Objectif Cinéma : Hervé
Icovic, vous êtes directeur de plateau, directeur artistique,
mais quel est le cheminement pour en arriver là ?
Cela tient-il davantage d'une vocation, d'un hasard de parcours,
d'une bifurcation ?
Hervé Icovic : En
ce qui me concerne, c'est un hasard. Au départ, je
suis comédien, je suis venu au doublage en le découvrant
sur le terrain. Mais ce que je faisais ne me plaisait pas
vraiment. Quand j'étais acteur de doublage, on me demandait
juste d'être synchrone, d'être plus rapide ici,
plus lent là, mais il n'y avait pas de personne habilitée
à faire ça entièrement. Cette direction
d'acteurs n'était pas celle que j'attendais. C'est
pourquoi j'ai créé cette société,
Alter Ego, il y a dix ans, on a essayé d'innover, de
prendre les choses de façon différente. Je crois
que le problème de base du doublage c'est son nom même.
Le doublage sous-entend le concept de doublure, comme s'il
y avait un vrai et un faux. Ce n'est pas ça :
la version française n'est pas un " faux "
de la version originale. C'est une autre version, une autre
création.
Pour faire une version française, il ne faut surtout
pas avoir peur de trahir la version originale, c'est comme
la traduction d'un livre. En règle générale,
on sous-entend que c'est une photocopie, le directeur d'acteurs
et les comédiens reviennent à l'original :
" Il a fait ça comme ça, alors
on va faire pareil " C'est stupide, ça
ne sert à rien de reproduire les mêmes choses.
La seule chose qui compte, c'est la vérité de
l'acteur. Si l'acteur copie, il n'a plus de vérité,
et le spectateur ne ressent pas l'émotion qu'il devrait
ressentir. Le doublage de Dancer in the dark a été
vraiment difficile d'un point de vue strictement artistique.
Si on nous a dit que la version française était
bonne malgré tout, c'est grâce aux comédiens,
et parce que nous sommes allés chercher très
loin pour restituer l'émotion.
Objectif Cinéma : Comment
avez-vous fait travailler l'actrice française par rapport
à Björk ?
Hervé Icovic : Je
l'ai fait travailler surtout par rapport à elle !
Je dirige comme sur un plateau, il n'y a pas de différence.

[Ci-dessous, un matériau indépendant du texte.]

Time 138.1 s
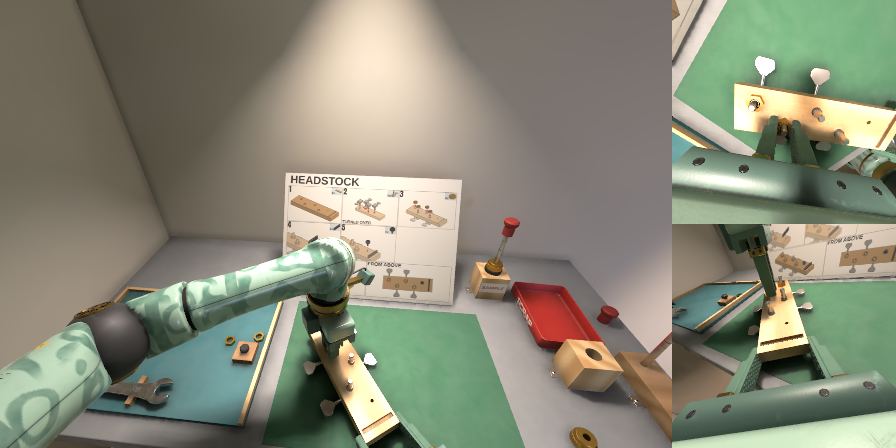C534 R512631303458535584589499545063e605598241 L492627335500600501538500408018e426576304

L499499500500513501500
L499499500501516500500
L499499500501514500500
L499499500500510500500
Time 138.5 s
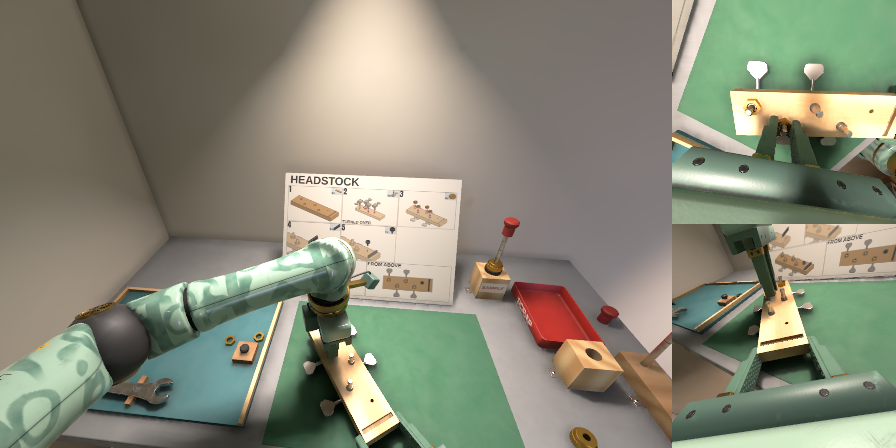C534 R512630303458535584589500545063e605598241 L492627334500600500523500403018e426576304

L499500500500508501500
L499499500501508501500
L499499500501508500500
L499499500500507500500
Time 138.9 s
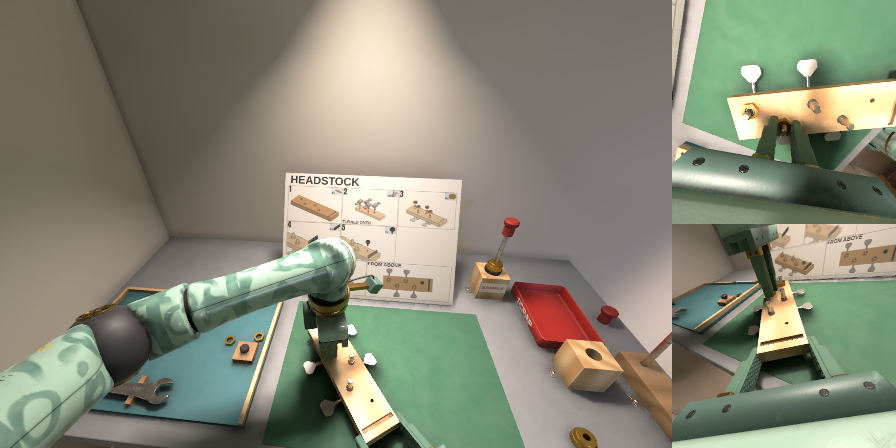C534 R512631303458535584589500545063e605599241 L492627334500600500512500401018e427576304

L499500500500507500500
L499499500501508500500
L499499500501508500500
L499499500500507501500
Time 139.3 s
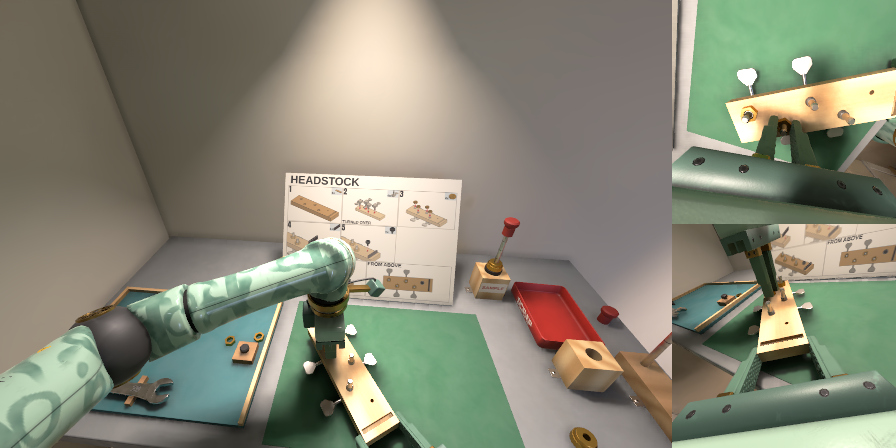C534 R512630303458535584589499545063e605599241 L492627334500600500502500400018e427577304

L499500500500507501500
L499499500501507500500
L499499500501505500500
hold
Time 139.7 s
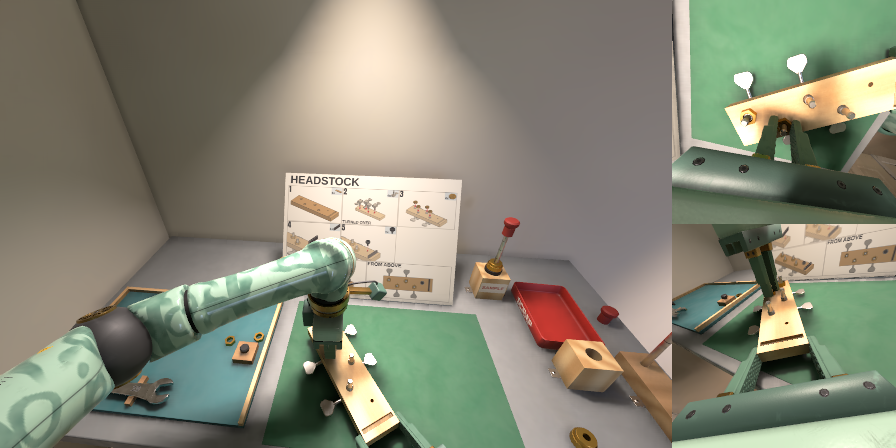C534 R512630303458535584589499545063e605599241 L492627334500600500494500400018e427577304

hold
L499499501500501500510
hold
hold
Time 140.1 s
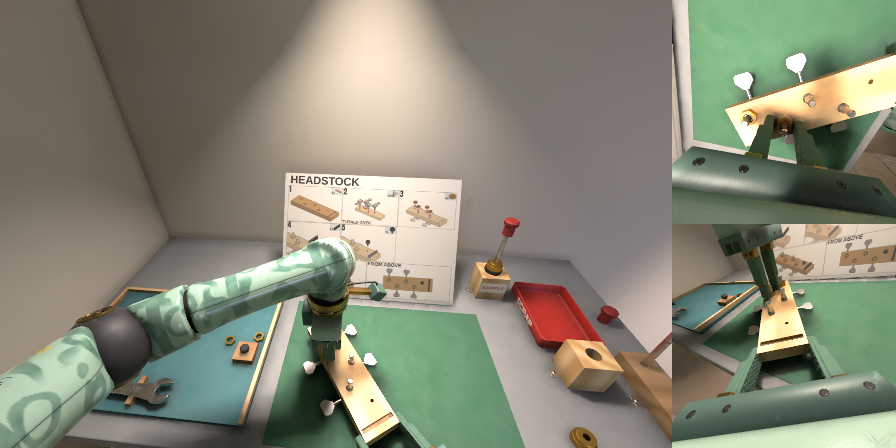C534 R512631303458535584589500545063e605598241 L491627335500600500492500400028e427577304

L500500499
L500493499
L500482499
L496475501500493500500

Pas de différence technique même. La technique
se travaille dans l'écriture, et se trouve évidemment
dans le synchronisme avec l'image, mais il ne faut surtout
pas se focaliser sur ce point, car on doit laisser une marge
de liberté au comédien de doublage pour qu'il
trouve sa vérité. Il ne faut pas faire passer
la technique du doublage avant, il est préférable
d'essayer de réfléchir d'abord par soi-même
à la situation sur l'écran, et ensuite de s'adapter
pour être synchrone.
Objectif Cinéma : Il
y a donc un travail d'invention, de création.
Hervé Icovic : Oui,
totalement. La version doublée est une autre version
originale d'une certaine manière, mais adaptée
au pays en question. Nous avons aussi notre part de création.
Objectif Cinéma : N'y
a t-il pas aussi un problème de reconnaissance ?
Hervé Icovic : Dans
un certain sens, notre métier, c'est vrai, est mal
connu, donc parfois mal apprécié. Et puis il
y a les versions originales sous-titrées qui sont aussi
des formes de doublage, mais la barrière de l'image
subsiste : il est difficile de lire en bas de l'écran,
tout en savourant l'image complète. Et l'on perd une
certaine partie de la traduction aussi avec l'écrit,
car le problème de place dans l'image reste toujours
le même. C'est aussi ardu à faire que le doublage
oral.
Objectif Cinéma : Faire
du doublage n'est pas une vocation apparemment, c'est donc
un travail à part et assez difficile qu'on rencontre
sur notre chemin.
Frédérique Liebaut
(associée de Hervé Icovic) : C'est
vrai, c'est rare qu'on se dise un jour " Tiens
je vais faire du doublage ! ", en général
ça ne fonctionne pas comme ça, les gens n'arrivent
pas ici de cette manière. C'est plutôt une
question de parcours personnel : on veut faire du cinéma,
on se spécialise dans le montage par exemple, et
par le biais de rencontres, on découvre le domaine
du doublage. C'est après qu'on se rend compte que
le doublage comporte lui-même beaucoup d'aspects :
détection, traduction, adaptation, etc.